Saturday, September 8, 2007

The donkey work of family history

I have spent a great deal of time researching my family's history. Being a great amateur history enthusiast, it is good to see people taking an interest in history through genealogy - "family tree tracing".

It is therefore very gratifying to see the great success of the BBC's "Who do you think you are", which is now back for a new series. It is obviously getting a lot of viewers, as they are now attracting some very high calibre celebs - John Hurt is coming up in the current series, for example.

Of course, the celebs don't do the donkey work.

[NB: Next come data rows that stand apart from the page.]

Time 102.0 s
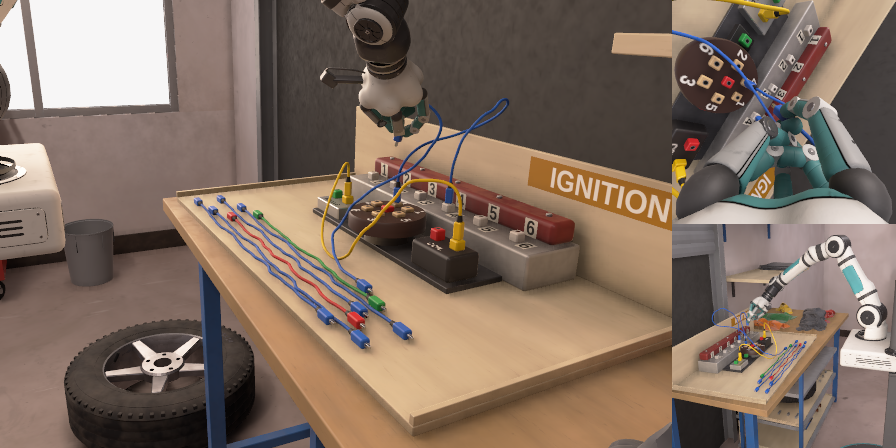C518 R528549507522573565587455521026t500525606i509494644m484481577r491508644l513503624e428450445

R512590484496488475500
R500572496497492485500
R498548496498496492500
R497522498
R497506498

They are not the ones who spend days in records offices walking back and forwards between shelves, pulling out huge Geoff Capes-challenging ledgers, poring over endless microfiche, wondering around storm-battered church graveyards and straining their eyes to decipher some ancient priest's scrawl.

No, they just arrive chauffeur-driven, hair beautifully coiffeured, to gush with emotion at some wonderful discovery which the researchers took months setting up.

Not that I am bitter of course. The celebs are actually missing out.

The first celeb of the new series was Natasha Kaplinsky. Don't. I know. The Kaplinskster has never appeared on telly without a number of uncharitable epithets whizzing through my head. I am a Sophie Raworth fan myself.

However, my respect for the lady was much increased by the end of the programme. She mentioned that a news editor had suggested that she changed her name when she started her broadcasting career. I greatly respect the lady for not changing it.

Ms Kaplinsky's father was thrown out of South Africa aged 19 for supporting anti-apartheid protests. His family didn't support him.

But there were some harrowing discoveries waiting in what is now Belarus. Tales of family members, including two children, killed by the Nazis.

So, when, in future, La Kaplinska appears on my screen, I will not be running screaming from the room - much.

2 comments:

  1. Thanks for highlighting the return of the series, Paul - I've been able to catch up via the BBC iPlayer. As you know, I'm into family history too. This episode demonstrated, despite David Starkey's insistence that Kings, Queens and battles are the important bit, quite how much more real history is - horrifyingly so at times - when you're talking about "real" people.